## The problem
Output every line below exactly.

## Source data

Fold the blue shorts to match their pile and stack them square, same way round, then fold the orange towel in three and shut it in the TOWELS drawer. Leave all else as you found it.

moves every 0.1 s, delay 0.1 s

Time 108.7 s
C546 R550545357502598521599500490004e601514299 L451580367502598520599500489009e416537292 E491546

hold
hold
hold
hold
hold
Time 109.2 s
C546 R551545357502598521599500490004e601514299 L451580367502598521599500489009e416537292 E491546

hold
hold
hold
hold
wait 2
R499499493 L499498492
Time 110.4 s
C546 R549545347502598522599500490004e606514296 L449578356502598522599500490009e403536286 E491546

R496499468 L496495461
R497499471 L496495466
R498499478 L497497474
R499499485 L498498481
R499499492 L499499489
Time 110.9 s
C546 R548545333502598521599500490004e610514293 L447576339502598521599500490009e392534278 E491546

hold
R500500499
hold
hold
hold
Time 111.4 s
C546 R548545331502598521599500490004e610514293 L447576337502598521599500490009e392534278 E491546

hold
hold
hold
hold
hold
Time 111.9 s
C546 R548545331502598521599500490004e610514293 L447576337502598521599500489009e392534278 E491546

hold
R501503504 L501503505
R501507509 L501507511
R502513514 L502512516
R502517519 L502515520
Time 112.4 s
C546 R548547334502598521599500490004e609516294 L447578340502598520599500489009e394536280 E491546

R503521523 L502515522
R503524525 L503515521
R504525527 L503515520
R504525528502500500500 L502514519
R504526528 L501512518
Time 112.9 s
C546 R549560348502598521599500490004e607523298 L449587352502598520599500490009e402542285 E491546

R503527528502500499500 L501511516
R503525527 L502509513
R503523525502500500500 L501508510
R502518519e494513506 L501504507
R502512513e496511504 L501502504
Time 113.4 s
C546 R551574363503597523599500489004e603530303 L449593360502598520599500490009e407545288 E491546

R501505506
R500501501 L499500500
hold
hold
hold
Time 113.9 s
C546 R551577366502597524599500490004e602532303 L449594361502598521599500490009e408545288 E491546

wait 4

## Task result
Fold the blue shorts to match their pile and stack them square, same way round, then fold the orange towel in three and shut it in the TOWELS drawer. Leave all else as you found it.

moves every 0.1 s, delay 0.1 s

Time 108.7 s
C546 R550545357502598521599500490004e601514299 L451580367502598520599500489009e416537292 E491546

hold
hold
hold
hold
hold
Time 109.2 s
C546 R551545357502598521599500490004e601514299 L451580367502598521599500489009e416537292 E491546

hold
hold
hold
hold
wait 2
R499499493 L499498492
Time 110.4 s
C546 R549545347502598522599500490004e606514296 L449578356502598522599500490009e403536286 E491546

R496499468 L496495461
R497499471 L496495466
R498499478 L497497474
R499499485 L498498481
R499499492 L499499489
Time 110.9 s
C546 R548545333502598521599500490004e610514293 L447576339502598521599500490009e392534278 E491546

hold
R500500499
hold
hold
hold
Time 111.4 s
C546 R548545331502598521599500490004e610514293 L447576337502598521599500490009e392534278 E491546

hold
hold
hold
hold
hold
Time 111.9 s
C546 R548545331502598521599500490004e610514293 L447576337502598521599500489009e392534278 E491546

hold
R501503504 L501503505
R501507509 L501507511
R502513514 L502512516
R502517519 L502515520
Time 112.4 s
C546 R548547334502598521599500490004e609516294 L447578340502598520599500489009e394536280 E491546

R503521523 L502515522
R503524525 L503515521
R504525527 L503515520
R504525528502500500500 L502514519
R504526528 L501512518
Time 112.9 s
C546 R549560348502598521599500490004e607523298 L449587352502598520599500490009e402542285 E491546

R503527528502500499500 L501511516
R503525527 L502509513
R503523525502500500500 L501508510
R502518519e494513506 L501504507
R502512513e496511504 L501502504
Time 113.4 s
C546 R551574363503597523599500489004e603530303 L449593360502598520599500490009e407545288 E491546

R501505506
R500501501 L499500500
hold
hold
hold
Time 113.9 s
C546 R551577366502597524599500490004e602532303 L449594361502598521599500490009e408545288 E491546

wait 4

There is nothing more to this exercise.